On Fri, Dec 20, 2013 at 11:29:54PM +0100, Ivan Smirnov wrote:
> I was wondering if this behavior is actually documented anywhere?
> Let's say we want to increment i and store the new value at the
> index equal to the new (incremented) value.
>
> int[int] a;
> int i = 1;
> a[++i] = i;
> writeln(a);
> a[i] = ++i;
> writeln(a);
[...]
In C/C++, the evaluation order in this case is unspecified, so you're in
the territory of undefined behaviour. Whatever you observe will be
specific to the compiler (and version) you're using, and you cannot
depend on getting the same result across different compilers (or even
different versions of the same compiler, or even different compiler
flags -- using -O may change the behaviour in some cases).

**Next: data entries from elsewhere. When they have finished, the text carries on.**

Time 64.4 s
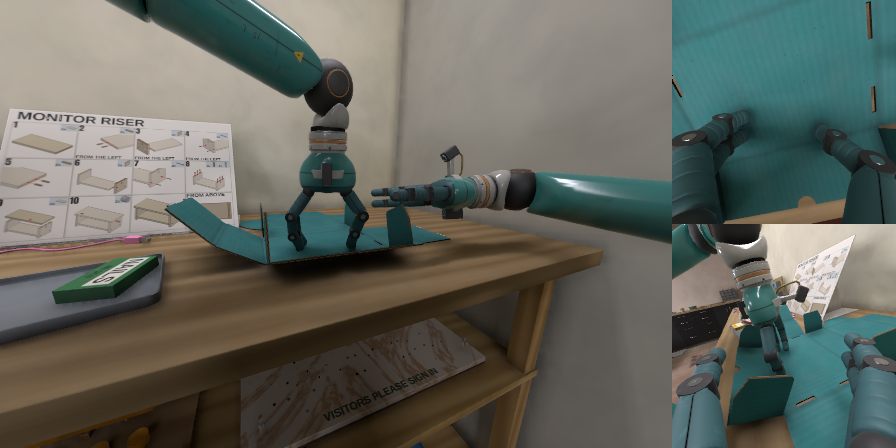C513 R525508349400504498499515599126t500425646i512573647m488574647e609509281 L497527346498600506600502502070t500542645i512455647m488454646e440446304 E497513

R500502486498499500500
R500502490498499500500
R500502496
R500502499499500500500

Now, in D, I believe this is currently also undefined behaviour,
although Walter did mention at some point that he wanted to fix
evaluation order in these cases. But I don't know if that has happened
yet. Either way, you're treading on dangerous ground, since the spec
currently doesn't say one way or another, so different compilers could
have different interpretations of what the above code means. So the
runtime behaviour could change from compiler to compiler, or from
version to version, or from specifying -O or not.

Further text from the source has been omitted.